Why your model made that prediction: SHAP in production

A risk team at a mid-size lender shipped a gradient-boosted model for loan approvals. It beat their old scorecard on every metric they cared about. Then a regulator asked a simple question: when you deny someone, why? Not “the model said no” — the specific principal reasons, in plain English, within thirty days, as the Equal Credit Opportunity Act has required since 1974.

They reached for SHAP, generated reason codes, and felt safe. Six months later an internal audit found that the third-ranked reason on a chunk of denials was a feature the deployed model barely used — its credit went to a correlated cousin under the explainer mode someone had picked without thinking about it. The reasons were defensible-looking. They were also, for those applicants, not quite true.

This is the SHAP trap in miniature. The library is extraordinary — shap/shap sits around 25.5k GitHub stars and ships something like 15 million downloads a month — and the math underneath it is some of the cleanest in all of machine learning. That is exactly what makes it dangerous. SHAP gives you a number with a guarantee, and a number with a guarantee feels like truth. Most of the time it is answering a narrower question than the one you think you asked.

This is a field guide to that gap.

What Shapley values actually compute

The idea predates machine learning by half a century. Lloyd Shapley, working in cooperative game theory in 1953, asked: when a coalition of players produces some total payout, what is each player’s fair share? His answer — the Shapley value — is the average marginal contribution of a player across every possible order in which the coalition could have formed. It is the unique allocation satisfying a short list of fairness axioms, and it won him a share of the 2012 Nobel in economics.

Scott Lundberg and Su-In Lee’s contribution, in A Unified Approach to Interpreting Model Predictions at NIPS 2017, was to cast model explanation as exactly this game. The “players” are your features. The “payout” is the model’s prediction for one row. Each feature’s SHAP value is its fair share of the credit for pushing that prediction away from a baseline. The paper proved their formulation is the only additive feature-attribution method satisfying local accuracy, missingness, and consistency — and showed that LIME, DeepLIFT, and layer-wise relevance propagation were all approximations of it. That unification is why SHAP ate the field; the paper now has tens of thousands of citations.

The one property you must internalize is additivity, also called efficiency or local accuracy:

That accounting identity is the whole game. It means you can take a single prediction, decompose it into per-feature contributions, and know the parts genuinely add up to the whole. No other popular explainability method gives you that. It is also — we will get to this — the single feature that makes SHAP suitable for a regulator.

The waterfall is the honest picture of one local explanation. The additivity guarantee is what makes the bars reach exactly from base value to prediction — and why the units on the axis matter so much.

Local first, global as a smell test

SHAP is fundamentally a local method: one explanation, one row. That waterfall above is the native object. “Global importance” — the bar chart of mean(|SHAP|) across your dataset, the beeswarm plot everyone screenshots — is not a separate thing the algorithm computes. It is an aggregate of many local explanations, and it inherits every caveat of the locals it averages.

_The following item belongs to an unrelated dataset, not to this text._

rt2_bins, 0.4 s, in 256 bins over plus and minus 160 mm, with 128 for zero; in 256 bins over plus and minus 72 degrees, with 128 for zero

This matters more than it sounds. When you collapse thousands of signed local attributions into one magnitude per feature, you throw away direction. A feature can rank near the top of a global importance plot while its effect is strongly positive for half your population and strongly negative for the other half. The global plot tells you the feature moves the output a lot here. It does not tell you which way, and it does not tell you the feature matters in the real world. Treat global SHAP as a smell test for “what is this model leaning on,” never as ground truth about importance.

Local versus global is the difference between two products built from the same primitive. Keep them mentally separate.

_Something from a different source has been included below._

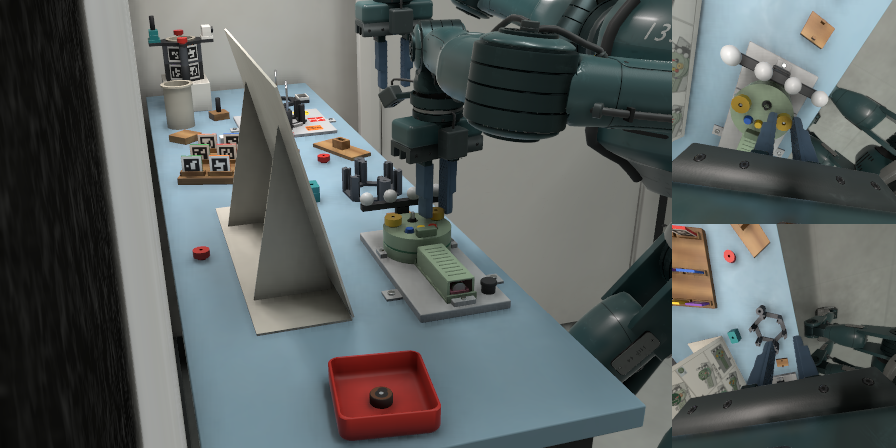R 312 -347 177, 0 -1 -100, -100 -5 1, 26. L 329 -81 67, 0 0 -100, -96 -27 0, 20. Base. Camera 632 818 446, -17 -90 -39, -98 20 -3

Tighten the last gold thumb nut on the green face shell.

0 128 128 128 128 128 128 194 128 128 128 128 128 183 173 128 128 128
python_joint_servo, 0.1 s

TreeSHAP vs KernelSHAP: the cost gulf is enormous

Computing exact Shapley values is brutal. The honest definition requires evaluating the model on every possible coalition of present-and-absent features — 2^M subsets for M features. At 30 features that is a billion model evaluations per row. You cannot do this in production.

There are two escape routes, and choosing the wrong one is a six-figure compute mistake.

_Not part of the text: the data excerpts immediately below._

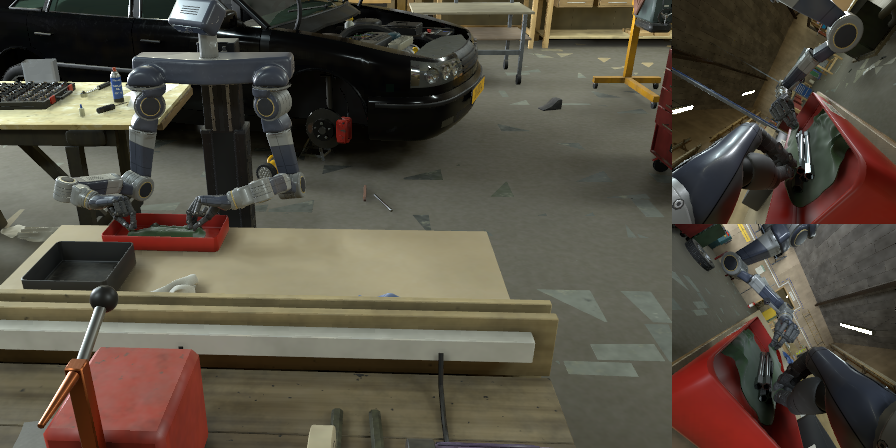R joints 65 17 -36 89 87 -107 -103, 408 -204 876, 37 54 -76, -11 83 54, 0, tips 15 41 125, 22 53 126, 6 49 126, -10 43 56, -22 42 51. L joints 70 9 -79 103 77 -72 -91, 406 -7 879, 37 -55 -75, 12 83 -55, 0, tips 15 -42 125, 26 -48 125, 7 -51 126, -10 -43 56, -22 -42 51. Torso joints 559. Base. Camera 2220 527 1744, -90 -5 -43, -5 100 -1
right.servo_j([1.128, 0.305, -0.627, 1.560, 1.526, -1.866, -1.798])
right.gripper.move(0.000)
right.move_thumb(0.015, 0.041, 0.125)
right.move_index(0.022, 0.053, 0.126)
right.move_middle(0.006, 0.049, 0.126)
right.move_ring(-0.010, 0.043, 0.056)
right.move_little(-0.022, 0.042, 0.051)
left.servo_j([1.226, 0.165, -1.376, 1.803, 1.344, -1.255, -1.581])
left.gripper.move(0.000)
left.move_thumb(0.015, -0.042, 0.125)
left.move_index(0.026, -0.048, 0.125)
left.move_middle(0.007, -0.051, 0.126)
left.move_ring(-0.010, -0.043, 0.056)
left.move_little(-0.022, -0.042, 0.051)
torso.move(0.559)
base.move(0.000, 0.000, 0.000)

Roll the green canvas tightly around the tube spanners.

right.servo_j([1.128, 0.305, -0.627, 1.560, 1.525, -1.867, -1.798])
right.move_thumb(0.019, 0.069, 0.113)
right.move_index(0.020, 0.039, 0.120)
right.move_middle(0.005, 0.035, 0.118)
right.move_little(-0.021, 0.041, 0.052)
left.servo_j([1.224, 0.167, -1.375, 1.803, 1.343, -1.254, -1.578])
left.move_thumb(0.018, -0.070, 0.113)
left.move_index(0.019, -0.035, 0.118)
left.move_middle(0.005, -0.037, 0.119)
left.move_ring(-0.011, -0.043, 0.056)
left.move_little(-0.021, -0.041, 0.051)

KernelSHAP is model-agnostic. It works on anything that maps inputs to outputs — a black-box API, a stacked ensemble, whatever. It cleverly reframes Shapley estimation as a weighted least-squares problem, then samples a subset of coalitions weighted by the Shapley kernel and solves for the attributions. The catch: it returns an approximation, not the exact value. Under-sample it and your attributions get noisy and unstable; under correlated predictors the approximation can be imprecise enough to flip an attribution’s sign. There is active research, like Improving the Sampling Strategy in KernelSHAP, precisely because the sampling is the weak point.

TreeSHAP is the one to reach for whenever you can. Introduced in Lundberg et al.’s From local explanations to global understanding with explainable AI for trees (Nature Machine Intelligence, 2020), it exploits tree structure to compute exact Shapley values for tree ensembles in polynomial time — collapsing the cost from the exponential O(TL·2^M) of brute force to O(TLD²) (trees, max leaves, depth, features). For XGBoost, LightGBM, or any random forest, this is not a marginal win. It is the difference between feasible and impossible.

Even exact TreeSHAP gets expensive at scale, which is why an entire cottage industry of accelerators exists. LinkedIn open-sourced FastTreeSHAP after hitting a wall they describe candidly: explaining 20 million samples for a 400-tree random forest at depth 12 took as long as 30 hours on a 50-core server — the scale at which they need to explain user-level models like feed ranking and job search. Their v2 variant runs roughly 2.5x faster. NVIDIA’s GPUTreeShap, now an XGBoost backend, reports up to 19x speedups for SHAP values and up to 340x for interaction values on a single V100 versus a multi-core CPU baseline — in the extreme case, six hours down to one minute. Eight V100s hit 1.2 million rows per second, throughput they estimate would need around 6,850 CPU cores to match.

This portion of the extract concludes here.